AA: ‘Ui... temos de arranjar tempo onde não há. Como mencionou, não é aqui que eu ganho a minha vida. Eu tenho restaurantes – não um restaurante, três restaurantes, portanto dá para imaginar que passo a vida a correr de um lado para o outro. E tenho de arranjar tempo para treinar. Nós, quando queremos, arranjamos sempre tempo, não é? E felizmente também te-

nho, ao nível familiar, tenho o suporte da minha família, da minha mulher, dos meus filhos. Eles compreendem que é a minha paixão, portanto também estão dispostos a abdicar um bocadinho do tempo que eu poderia passar com eles para que eu faça realmente aquilo que eu goste e que possa também desanuviar a cabeça dos nossos problemas do dia-a-dia’.

MS: Numa estrutura privada, quais são os seus objetivos para este Dakar? É essencialmente desfrutar e chegar ao fim?

AA: ‘Eu vou ser muito sincero. Eu pretendo tentar absorver o máximo de experiência, seja ao nível de mota, como ao nível pessoal, com pessoas do Dakar. Obviamente é tentar chegar ao fim, eu creio que estou preparado e creio que, se não houver nenhum azar maior eu consigo chegar ao fim. E tentar divertir-me o máximo possível porque, como disse antes, eu não sou um piloto profissional, sou um piloto amador, mas com muita paixão naquilo que faço. E quero tentar absorver o máximo possível’.

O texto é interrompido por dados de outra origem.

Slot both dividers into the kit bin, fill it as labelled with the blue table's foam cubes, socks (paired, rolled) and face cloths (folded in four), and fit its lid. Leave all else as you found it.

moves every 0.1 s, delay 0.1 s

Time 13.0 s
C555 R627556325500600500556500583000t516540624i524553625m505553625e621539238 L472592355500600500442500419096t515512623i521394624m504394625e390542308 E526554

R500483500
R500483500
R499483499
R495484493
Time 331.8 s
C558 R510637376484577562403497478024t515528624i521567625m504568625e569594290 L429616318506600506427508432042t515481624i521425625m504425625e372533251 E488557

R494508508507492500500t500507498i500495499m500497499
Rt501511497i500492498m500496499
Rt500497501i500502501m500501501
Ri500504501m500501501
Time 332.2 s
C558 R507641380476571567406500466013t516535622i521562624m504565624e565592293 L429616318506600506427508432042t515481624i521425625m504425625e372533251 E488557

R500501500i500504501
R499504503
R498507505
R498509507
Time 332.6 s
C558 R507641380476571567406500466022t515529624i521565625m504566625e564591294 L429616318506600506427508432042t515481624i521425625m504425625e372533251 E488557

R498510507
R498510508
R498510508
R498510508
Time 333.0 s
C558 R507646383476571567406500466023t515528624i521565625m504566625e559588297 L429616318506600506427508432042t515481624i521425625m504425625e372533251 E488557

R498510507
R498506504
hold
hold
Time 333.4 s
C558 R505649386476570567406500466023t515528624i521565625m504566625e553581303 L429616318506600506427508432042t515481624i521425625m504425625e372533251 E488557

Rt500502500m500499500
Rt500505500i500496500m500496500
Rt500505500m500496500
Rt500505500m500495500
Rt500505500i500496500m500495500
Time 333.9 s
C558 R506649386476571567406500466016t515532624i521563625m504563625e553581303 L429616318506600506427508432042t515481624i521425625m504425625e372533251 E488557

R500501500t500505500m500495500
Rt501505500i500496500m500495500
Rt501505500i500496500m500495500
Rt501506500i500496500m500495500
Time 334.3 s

MS: Quais é que são as suas expectativas acerca do percurso com base nas informações já conhecidas?

AA: ‘Este ano, eu penso que este Dakar vai ser mais difícil ao nível de navegação e ao nível físico em relação ao do ano passado [2020]. A organização quer reduzir as velocidades, a organização quer mais segurança nesta prova. Infelizmente, como todos nós sabemos os acidentes acontecem e às vezes acabam da pior maneira. E então eles, ao reduzir a prova e a fazer passar os pilotos por zonas mais técnicas e reduzindo a velocidade em certas zonas, vai passar-se mais tempo em cima da mota. Zonas que seriam mais fluídas, eles vão tentar escolher zonas mais técnicas, portanto vai desgastar a parte física mais um bocadinho. Temos também de ter cuidado para não estragar a moto. Portanto, resumindo e concluindo, se calhar em vez de passarmos cinco ou seis horas em cima da moto, estou convencido que este ano [2021] vamos passar sete ou oito’.